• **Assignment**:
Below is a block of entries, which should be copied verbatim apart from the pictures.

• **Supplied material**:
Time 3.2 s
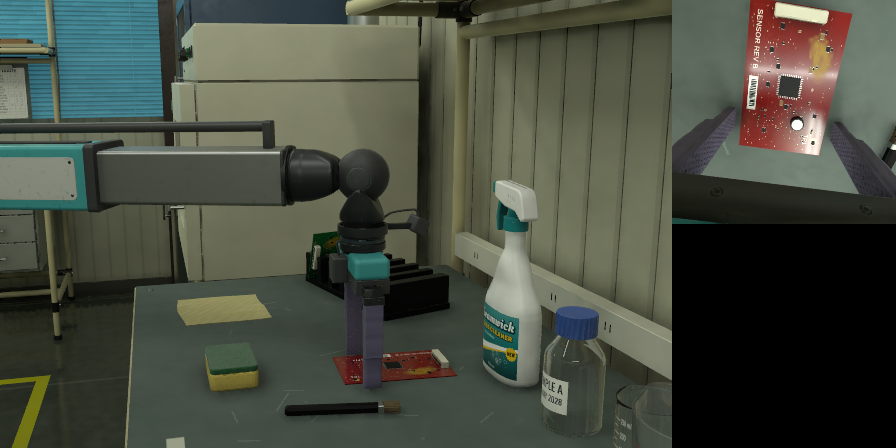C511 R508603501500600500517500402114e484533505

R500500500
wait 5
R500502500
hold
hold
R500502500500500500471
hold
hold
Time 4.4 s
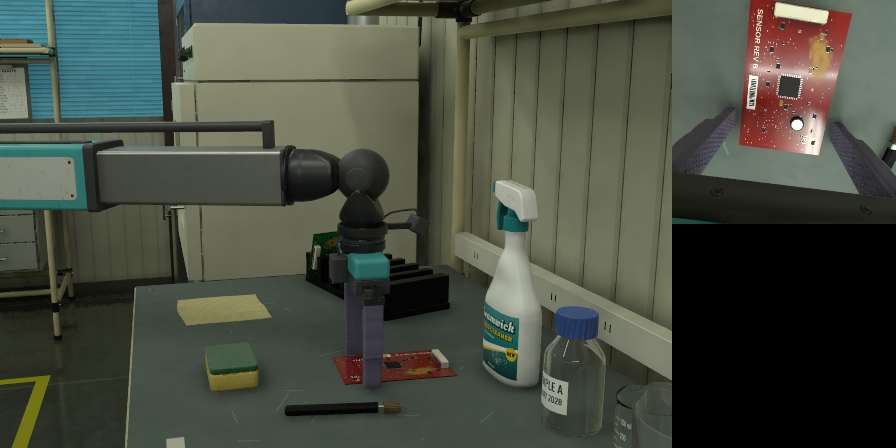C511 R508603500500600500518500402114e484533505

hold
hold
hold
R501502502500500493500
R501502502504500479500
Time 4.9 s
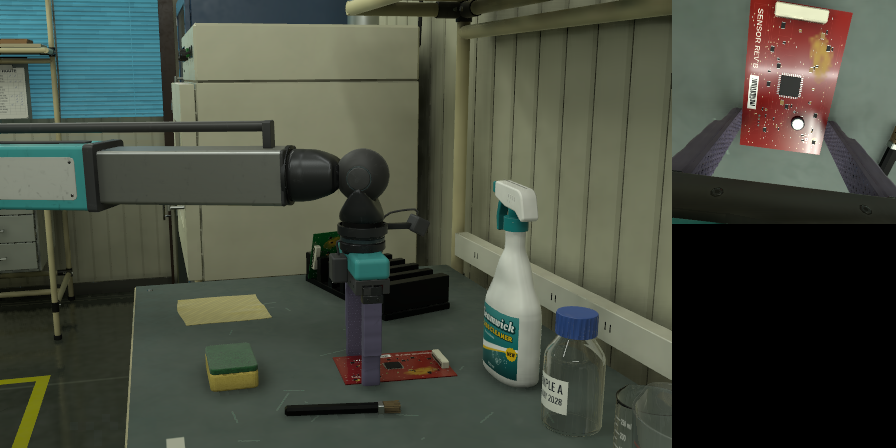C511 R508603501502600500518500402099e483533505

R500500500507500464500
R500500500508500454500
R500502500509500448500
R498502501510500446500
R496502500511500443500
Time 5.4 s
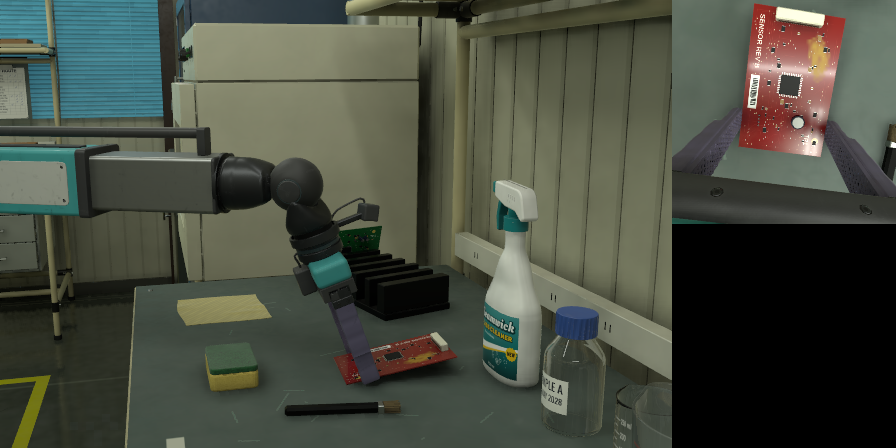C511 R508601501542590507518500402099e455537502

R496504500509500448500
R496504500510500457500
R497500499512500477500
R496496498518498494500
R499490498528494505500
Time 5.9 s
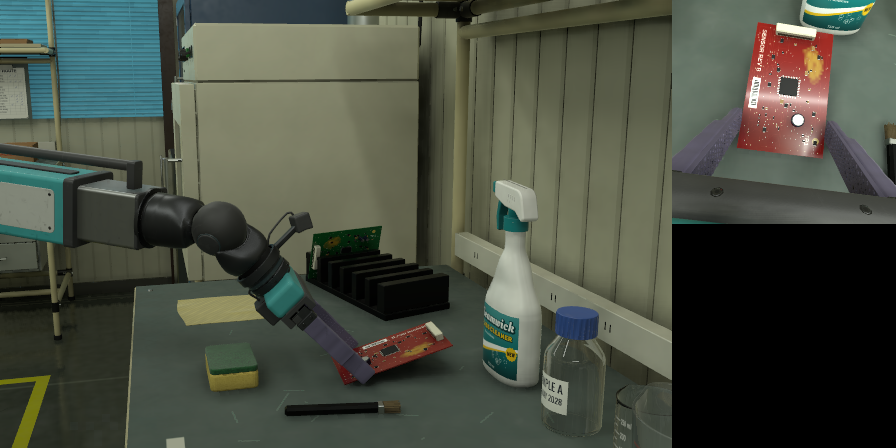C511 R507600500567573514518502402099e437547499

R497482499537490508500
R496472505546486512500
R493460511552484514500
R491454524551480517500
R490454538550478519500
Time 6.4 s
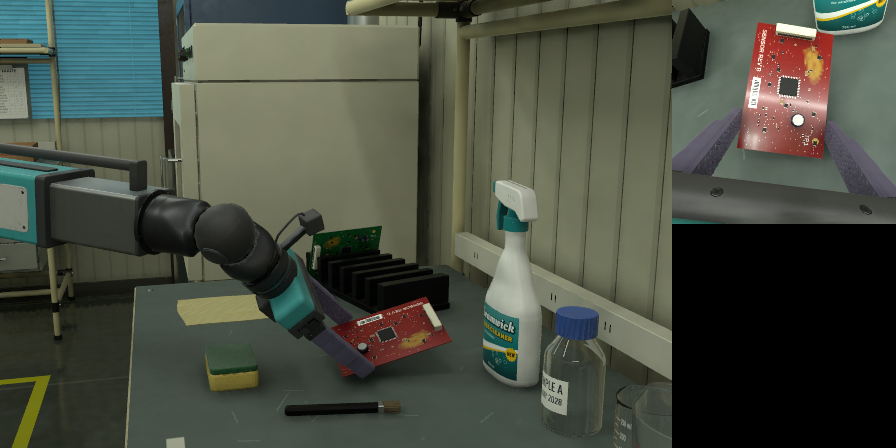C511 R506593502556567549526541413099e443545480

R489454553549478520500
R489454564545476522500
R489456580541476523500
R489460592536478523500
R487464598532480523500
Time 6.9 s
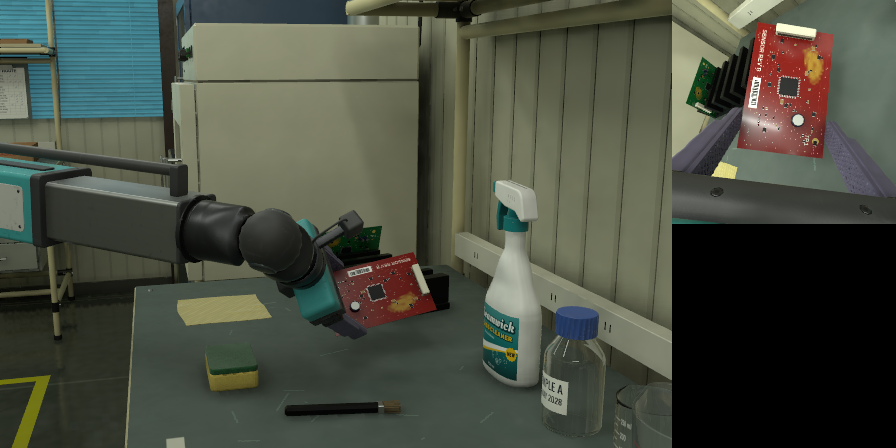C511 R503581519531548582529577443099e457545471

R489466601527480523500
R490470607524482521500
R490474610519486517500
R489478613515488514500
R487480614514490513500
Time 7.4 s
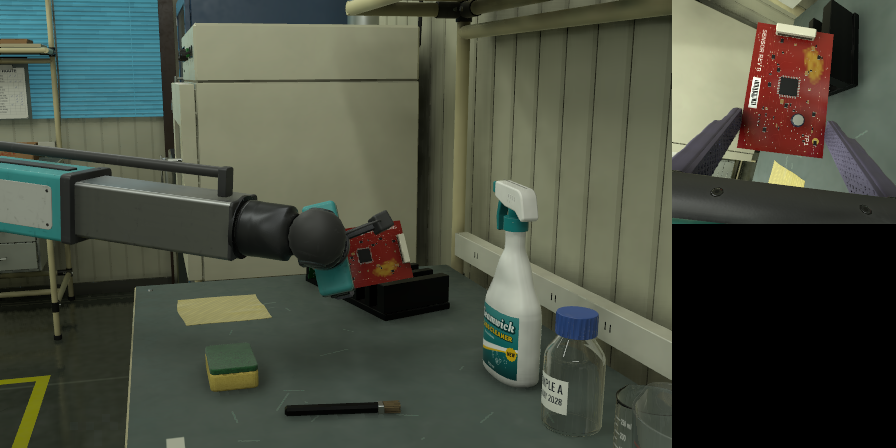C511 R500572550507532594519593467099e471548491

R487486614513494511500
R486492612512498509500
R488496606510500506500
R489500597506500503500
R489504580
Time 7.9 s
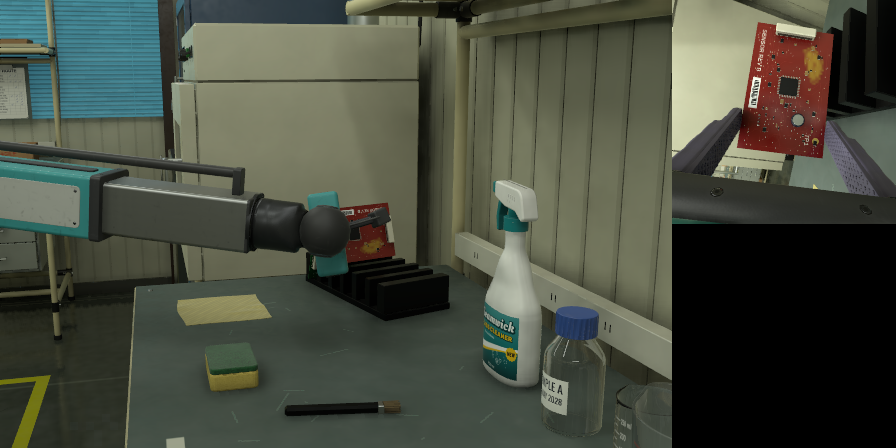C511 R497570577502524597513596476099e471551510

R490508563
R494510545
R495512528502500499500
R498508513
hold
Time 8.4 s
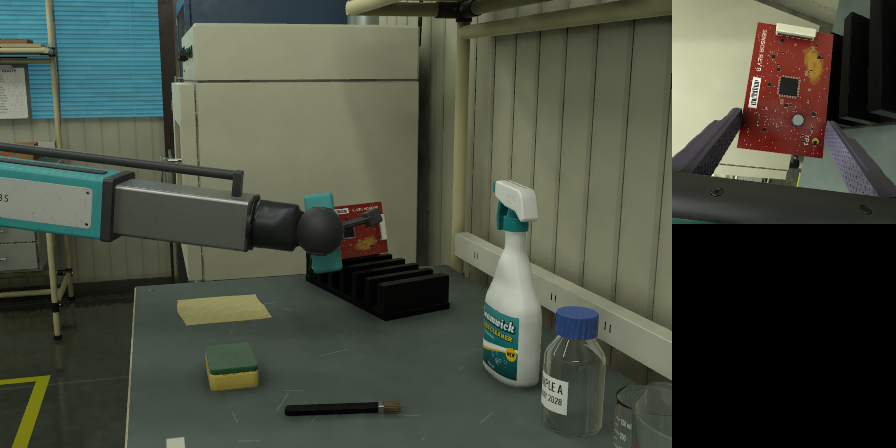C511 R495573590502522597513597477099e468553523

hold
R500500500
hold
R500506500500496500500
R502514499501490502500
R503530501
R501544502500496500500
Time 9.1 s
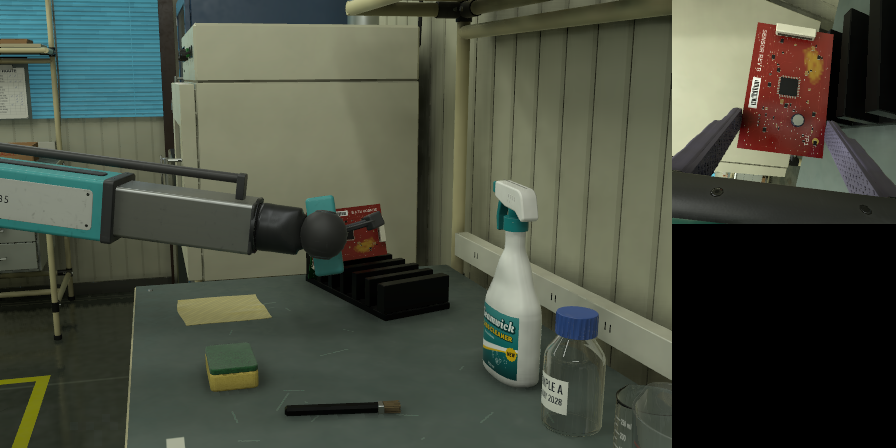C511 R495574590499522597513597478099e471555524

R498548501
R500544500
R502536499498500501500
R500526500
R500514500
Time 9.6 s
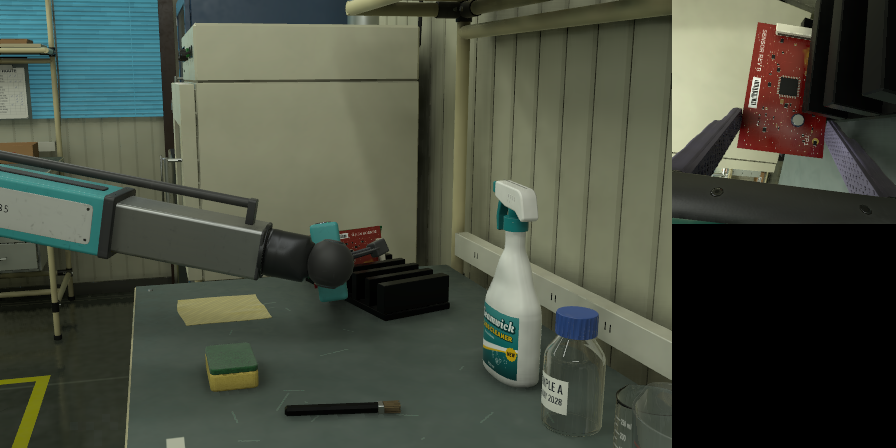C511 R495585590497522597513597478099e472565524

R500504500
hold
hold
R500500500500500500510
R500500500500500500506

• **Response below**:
Time 3.2 s
C511 R508603501500600500517500402114e484533505

R500500500
wait 5
R500502500
hold
hold
R500502500500500500471
hold
hold
Time 4.4 s
C511 R508603500500600500518500402114e484533505

hold
hold
hold
R501502502500500493500
R501502502504500479500
Time 4.9 s
C511 R508603501502600500518500402099e483533505

R500500500507500464500
R500500500508500454500
R500502500509500448500
R498502501510500446500
R496502500511500443500
Time 5.4 s
C511 R508601501542590507518500402099e455537502

R496504500509500448500
R496504500510500457500
R497500499512500477500
R496496498518498494500
R499490498528494505500
Time 5.9 s
C511 R507600500567573514518502402099e437547499

R497482499537490508500
R496472505546486512500
R493460511552484514500
R491454524551480517500
R490454538550478519500
Time 6.4 s
C511 R506593502556567549526541413099e443545480

R489454553549478520500
R489454564545476522500
R489456580541476523500
R489460592536478523500
R487464598532480523500
Time 6.9 s
C511 R503581519531548582529577443099e457545471

R489466601527480523500
R490470607524482521500
R490474610519486517500
R489478613515488514500
R487480614514490513500
Time 7.4 s
C511 R500572550507532594519593467099e471548491

R487486614513494511500
R486492612512498509500
R488496606510500506500
R489500597506500503500
R489504580
Time 7.9 s
C511 R497570577502524597513596476099e471551510

R490508563
R494510545
R495512528502500499500
R498508513
hold
Time 8.4 s
C511 R495573590502522597513597477099e468553523

hold
R500500500
hold
R500506500500496500500
R502514499501490502500
R503530501
R501544502500496500500
Time 9.1 s
C511 R495574590499522597513597478099e471555524

R498548501
R500544500
R502536499498500501500
R500526500
R500514500
Time 9.6 s
C511 R495585590497522597513597478099e472565524

R500504500
hold
hold
R500500500500500500510
R500500500500500500506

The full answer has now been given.